General information
- Type: Aerobatic glider
- National origin: Hungary
- Manufacturer: Aero-Ever Ltd
- Designer: Ernő Rubik
- Number built: 3

History
- First flight: Spring 1944

= Rubik R-17 Móka =

Hungarian aerobatic glider

The Rubik R-17 Móka (Joy) was a Hungarian aerobatic glider designed in the late 1930s. One prototype was built and first flown in 1944 but was destroyed near the end of World War II. Two more, with modified ailerons and a new fuselage, were built in 1950 but were abandoned after a fatal accident.

==Development==

The design of the Móka was started in 1937, a year after the first flights of the German DFS Habicht, one of the earliest fully aerobatic gliders, and was rather similar in appearance though different in construction. The Móka did not fly until the spring of 1944. There was a brief period of flight tests, during which the R-17, designed to be capable of 520 km/h was limited to 400 km/h to avoid flutter. These flights revealed very heavy aileron stick loads. It was destroyed in the Siege of Budapest, December 1944-February 1945.

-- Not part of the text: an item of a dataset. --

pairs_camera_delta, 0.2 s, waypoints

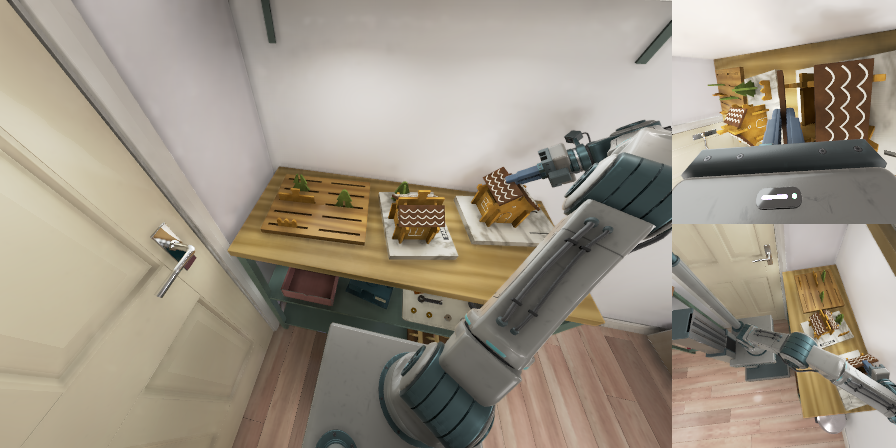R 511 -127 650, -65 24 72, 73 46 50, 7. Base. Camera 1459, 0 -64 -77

The R-17b, redesigned to lower mass as well as improve handling with new ailerons, was built by Aero-Ever Ltd's successor, Sportárutermelő Vállalat (Sporting Goods Factory). They began a batch of three, the first flying in 1950. When test flown the R-17b showed aileron flutter, not experienced with the R-17, which was strong enough to wrest the control stick from the pilot causing a crash. The second aircraft fared worse. Its pilot was killed pulling out of a high speed dive, when strong aileron flutter resulted in wing breakup. Development was stopped immediately and no more were built.

==Design==

The R-17 had a one-piece cantilever, mid-mounted gull wing, trapezoidal in plan out to rounded tips. The inner 25% of the span had 8° of dihedral, the rest 1° of anhedral. The wing was built around a single main spar, with plywood covering ahead of it forming a torsion resistant D-box; three secondary spars behind it dealt with the stresses of aerobatics. Spoilers were mounted on the main spar just beyond the change in dihedral. On the prototype these were of the Göppingen-type bur Rubik's own spoiler design was used on the R-17b. The outer trailing edges carried balanced, slotted, differential ailerons which could be lowered together by 5° for slower landings. The one-piece ailerons of the R-17 were wooden but the R-17b's divided ailerons were light-metal framed and fabric-covered. They also had longer spans and narrower chords, with Frise-type leading edges for balancing. They filled the whole trailing edges of the outer wings, their inner sections deflecting more than the outer parts. These aileron modifications were a response to the heavy stick forces encountered with the prototype.

The fuselage of the R-17 had an elliptical cross-section. The pilot sat just ahead of the leading edge in an open cockpit which had a removable cover with built-in windscreen. Raised immediately behind to provide a headrest, the fuselage fell away aft. In contrast the R-17g had a Rubik-R-22S fuselage with a cockpit covered by a bubble canopy, behind which the upper fuselage ran horizontally rearwards. As a result the cross-section became increasingly flattened at the top.

Both variants landed on a semi-recessed monowheel under the wing at about one-third chord, assisted by a rubber-sprung skid ahead of it to the nose and a small tail skid. They also had very similar tails, with slightly sloped, straight-edged fins and nearly quadrantal rudders. Narrow, parallel chord tailplanes were mounted just above the fuselage and braced from below by a single strut on each side. The elevators were tapered and rounded toward the tips. One difference was a small elevator trim tab added on the starboard side on the R-17b. The horizontal tails could folded upwards for easier transport.

==Variants==
- R-17
  Sole wartime prototype.
- R-17b
  Postwar model with new, R-22S fuselage and revised ailerons. Three were started but only two completed.